Rethinking Prior Information Generation with CLIP for Few-Shot Segmentation

Jin Wang,Bingfeng Zhang,Jian Pang,Honglong Chen,Weifeng Liu
2024-05-14
Abstract:Few-shot segmentation remains challenging due to the limitations of its labeling information for unseen classes. Most previous approaches rely on extracting high-level feature maps from the frozen visual encoder to compute the pixel-wise similarity as a key prior guidance for the decoder. However, such a prior representation suffers from coarse granularity and poor generalization to new classes since these high-level feature maps have obvious category bias. In this work, we propose to replace the visual prior representation with the visual-text alignment capacity to capture more reliable guidance and enhance the model generalization. Specifically, we design two kinds of training-free prior information generation strategy that attempts to utilize the semantic alignment capability of the Contrastive Language-Image Pre-training model (CLIP) to locate the target class. Besides, to acquire more accurate prior guidance, we build a high-order relationship of attention maps and utilize it to refine the initial prior information. Experiments on both the PASCAL-5{i} and COCO-20{i} datasets show that our method obtains a clearly substantial improvement and reaches the new state-of-the-art performance.

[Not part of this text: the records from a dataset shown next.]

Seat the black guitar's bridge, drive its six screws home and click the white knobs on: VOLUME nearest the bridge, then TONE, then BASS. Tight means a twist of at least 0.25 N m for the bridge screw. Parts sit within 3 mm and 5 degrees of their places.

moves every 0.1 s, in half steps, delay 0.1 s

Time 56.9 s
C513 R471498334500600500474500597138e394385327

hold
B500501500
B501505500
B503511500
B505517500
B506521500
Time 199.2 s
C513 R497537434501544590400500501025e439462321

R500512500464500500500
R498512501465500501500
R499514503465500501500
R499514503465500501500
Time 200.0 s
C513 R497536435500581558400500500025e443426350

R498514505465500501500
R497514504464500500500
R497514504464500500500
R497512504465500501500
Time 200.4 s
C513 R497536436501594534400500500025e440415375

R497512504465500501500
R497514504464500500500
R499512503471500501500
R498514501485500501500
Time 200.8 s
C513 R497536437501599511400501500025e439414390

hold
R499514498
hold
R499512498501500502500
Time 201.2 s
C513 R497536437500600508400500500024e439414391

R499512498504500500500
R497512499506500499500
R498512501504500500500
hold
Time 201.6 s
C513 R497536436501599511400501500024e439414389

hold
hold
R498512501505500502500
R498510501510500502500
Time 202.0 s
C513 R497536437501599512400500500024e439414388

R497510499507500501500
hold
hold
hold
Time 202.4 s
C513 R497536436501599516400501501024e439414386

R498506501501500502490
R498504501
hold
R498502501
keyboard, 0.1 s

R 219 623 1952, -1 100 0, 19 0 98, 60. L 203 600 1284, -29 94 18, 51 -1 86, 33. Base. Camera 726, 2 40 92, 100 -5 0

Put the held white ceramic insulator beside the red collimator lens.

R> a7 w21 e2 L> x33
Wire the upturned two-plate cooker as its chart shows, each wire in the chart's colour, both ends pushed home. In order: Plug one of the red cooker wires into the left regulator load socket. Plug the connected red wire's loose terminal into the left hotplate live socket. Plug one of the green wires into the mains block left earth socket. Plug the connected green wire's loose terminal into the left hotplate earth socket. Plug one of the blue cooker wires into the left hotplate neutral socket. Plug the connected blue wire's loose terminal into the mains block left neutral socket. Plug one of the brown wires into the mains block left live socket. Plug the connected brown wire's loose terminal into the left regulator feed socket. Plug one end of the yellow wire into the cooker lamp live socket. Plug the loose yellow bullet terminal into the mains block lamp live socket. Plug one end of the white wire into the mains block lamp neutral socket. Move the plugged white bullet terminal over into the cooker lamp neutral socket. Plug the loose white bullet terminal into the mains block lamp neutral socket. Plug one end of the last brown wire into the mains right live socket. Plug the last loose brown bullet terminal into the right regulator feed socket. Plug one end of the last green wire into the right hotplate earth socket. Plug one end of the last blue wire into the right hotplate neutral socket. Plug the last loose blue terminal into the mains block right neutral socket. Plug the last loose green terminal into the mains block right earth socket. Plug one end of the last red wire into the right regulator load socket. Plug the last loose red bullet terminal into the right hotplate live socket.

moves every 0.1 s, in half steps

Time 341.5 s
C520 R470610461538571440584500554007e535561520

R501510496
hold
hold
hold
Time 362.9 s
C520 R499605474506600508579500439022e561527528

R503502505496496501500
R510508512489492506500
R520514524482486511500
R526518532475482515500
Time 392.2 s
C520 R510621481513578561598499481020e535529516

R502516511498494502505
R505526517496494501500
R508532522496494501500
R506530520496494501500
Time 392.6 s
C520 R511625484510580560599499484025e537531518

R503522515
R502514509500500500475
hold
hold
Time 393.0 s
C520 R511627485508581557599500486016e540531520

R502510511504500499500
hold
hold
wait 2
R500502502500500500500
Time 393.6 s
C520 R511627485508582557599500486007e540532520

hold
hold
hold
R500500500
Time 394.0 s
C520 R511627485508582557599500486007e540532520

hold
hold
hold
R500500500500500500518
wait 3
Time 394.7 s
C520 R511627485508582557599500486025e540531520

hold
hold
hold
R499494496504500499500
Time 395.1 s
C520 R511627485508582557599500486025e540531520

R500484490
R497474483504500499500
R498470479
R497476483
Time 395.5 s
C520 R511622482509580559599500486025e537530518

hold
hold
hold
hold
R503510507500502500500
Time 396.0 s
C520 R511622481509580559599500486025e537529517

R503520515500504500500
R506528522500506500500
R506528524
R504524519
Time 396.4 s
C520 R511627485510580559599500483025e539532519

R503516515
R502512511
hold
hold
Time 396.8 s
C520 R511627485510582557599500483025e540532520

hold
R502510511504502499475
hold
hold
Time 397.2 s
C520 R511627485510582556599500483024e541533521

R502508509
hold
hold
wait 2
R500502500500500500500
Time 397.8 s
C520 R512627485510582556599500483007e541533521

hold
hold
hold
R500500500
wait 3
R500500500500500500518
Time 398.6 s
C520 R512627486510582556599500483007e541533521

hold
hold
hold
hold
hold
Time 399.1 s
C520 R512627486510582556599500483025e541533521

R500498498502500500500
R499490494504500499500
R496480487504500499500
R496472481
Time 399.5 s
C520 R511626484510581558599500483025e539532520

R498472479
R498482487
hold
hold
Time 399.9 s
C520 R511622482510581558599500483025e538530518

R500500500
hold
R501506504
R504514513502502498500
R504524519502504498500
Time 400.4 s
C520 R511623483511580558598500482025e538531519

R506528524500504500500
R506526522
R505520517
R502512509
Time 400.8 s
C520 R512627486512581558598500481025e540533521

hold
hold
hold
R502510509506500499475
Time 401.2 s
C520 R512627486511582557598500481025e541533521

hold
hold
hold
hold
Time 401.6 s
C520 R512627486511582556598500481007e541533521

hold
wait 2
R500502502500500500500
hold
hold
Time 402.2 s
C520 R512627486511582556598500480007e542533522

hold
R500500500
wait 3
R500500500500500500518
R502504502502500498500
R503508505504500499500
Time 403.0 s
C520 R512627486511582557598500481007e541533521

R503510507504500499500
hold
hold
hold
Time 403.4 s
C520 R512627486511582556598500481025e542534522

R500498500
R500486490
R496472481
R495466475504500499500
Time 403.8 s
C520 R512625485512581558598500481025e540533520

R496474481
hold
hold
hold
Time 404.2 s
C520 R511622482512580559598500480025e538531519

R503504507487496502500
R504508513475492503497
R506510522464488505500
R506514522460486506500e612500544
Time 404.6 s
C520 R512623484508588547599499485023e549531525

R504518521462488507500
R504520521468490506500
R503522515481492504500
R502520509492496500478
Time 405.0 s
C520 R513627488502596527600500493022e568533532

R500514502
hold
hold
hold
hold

Computer Vision and Pattern Recognition
What problem does this paper attempt to address?
This paper addresses the problem of few-shot segmentation, where limited labeled information of unseen classes makes it challenging for models to make accurate predictions. Existing methods mainly rely on high-level features extracted from frozen visual encoders to generate prior guidance information, but this representation has the drawbacks of coarse granularity and poor generalization ability to new classes. The paper proposes using the Contrastive Language-Image Pretraining model (CLIP) to generate more reliable prior information and enhance the model's generalization capability. Specifically, two training-free prior information generation strategies are designed, which utilize CLIP's visual-text alignment ability and higher-order attention matrix to refine initial prior information, thereby improving the quality of prior guidance. Experiments show that this approach achieves significant performance improvements on the PASCAL-5i and COCO-20i datasets, and achieves a new state-of-the-art performance.